Methods: Systematic review and meta-analysis: We included studies measuring blood pressure or heart rate from healthy pregnant women within defined gestational periods of sixteen-weeks or less. We analysed systolic blood pressure, diastolic blood pressure and heart rate by gestational age. We assessed effects of measurement year and method.
Results: We included 39 studies undertaken 1967-2017, containing 124,349 systolic measurements from 36,239 women, 124,291 diastolic measurements from 36,181 women and 10,948 heart rate measurements from 8317 women.
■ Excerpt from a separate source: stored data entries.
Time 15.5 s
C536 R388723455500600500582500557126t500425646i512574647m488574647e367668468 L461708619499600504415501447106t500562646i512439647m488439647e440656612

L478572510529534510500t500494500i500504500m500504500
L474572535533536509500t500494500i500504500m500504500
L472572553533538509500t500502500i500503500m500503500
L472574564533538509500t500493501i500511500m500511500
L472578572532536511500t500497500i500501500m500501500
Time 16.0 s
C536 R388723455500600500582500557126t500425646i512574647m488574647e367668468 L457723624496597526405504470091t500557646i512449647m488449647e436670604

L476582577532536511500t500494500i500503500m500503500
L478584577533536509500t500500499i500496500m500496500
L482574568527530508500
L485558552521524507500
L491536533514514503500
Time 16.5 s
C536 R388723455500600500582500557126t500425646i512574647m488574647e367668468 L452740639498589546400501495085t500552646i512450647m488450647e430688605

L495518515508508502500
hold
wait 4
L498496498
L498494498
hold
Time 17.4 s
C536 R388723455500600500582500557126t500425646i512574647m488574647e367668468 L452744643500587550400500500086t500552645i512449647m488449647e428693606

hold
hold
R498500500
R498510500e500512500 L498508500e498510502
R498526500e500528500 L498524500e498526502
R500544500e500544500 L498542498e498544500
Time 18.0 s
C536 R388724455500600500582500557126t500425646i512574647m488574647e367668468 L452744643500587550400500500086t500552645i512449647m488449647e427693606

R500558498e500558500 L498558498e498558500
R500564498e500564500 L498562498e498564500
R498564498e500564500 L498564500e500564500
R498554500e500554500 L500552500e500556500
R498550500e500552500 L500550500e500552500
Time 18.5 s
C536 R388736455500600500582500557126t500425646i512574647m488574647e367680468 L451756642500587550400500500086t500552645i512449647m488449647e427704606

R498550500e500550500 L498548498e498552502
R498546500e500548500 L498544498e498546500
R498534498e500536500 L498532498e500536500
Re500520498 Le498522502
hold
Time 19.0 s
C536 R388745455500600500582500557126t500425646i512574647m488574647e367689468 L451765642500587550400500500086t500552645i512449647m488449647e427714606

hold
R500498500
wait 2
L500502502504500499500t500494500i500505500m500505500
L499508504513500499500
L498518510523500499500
Mean (95% CI) systolic blood pressure was lowest at 10 weeks gestation, 110.4 (108.5, 112.3) mmHg, rising to 116.0 (113.6, 118.4) mmHg at 40 weeks, mean (95% CI) change 5.6 (4.0, 7.2) mmHg. Mean (95% CI) diastolic blood pressure was lowest at 21 weeks gestation, 65.9 (64.2, 67.7) mmHg; rising to 72.8 (71.0, 74.6) mmHg at 40 weeks, mean (95% CI) change 6.9 (6.2, 7.5) mmHg. Mean (95% CI) heart rate rose from 79.3 (75.5, 83.1) beats/min at 10 weeks to 86.9 (82.2, 91.6) beats/min at 40 weeks gestation, mean (95% CI) change 7.6 (1.8, 13.4) beats/min. Studies using manual measurement reported higher diastolic blood pressures than studies using automated measurement, mean (95 CI) difference 4.9 (0.8, 8.9) mmHg. Diastolic blood pressure increased by 0.26 (95% CI 0.10-0.43) mmHg /year. Including only higher quality studies had little effect on findings, with heterogeneity remaining high (I2 statistic >50%).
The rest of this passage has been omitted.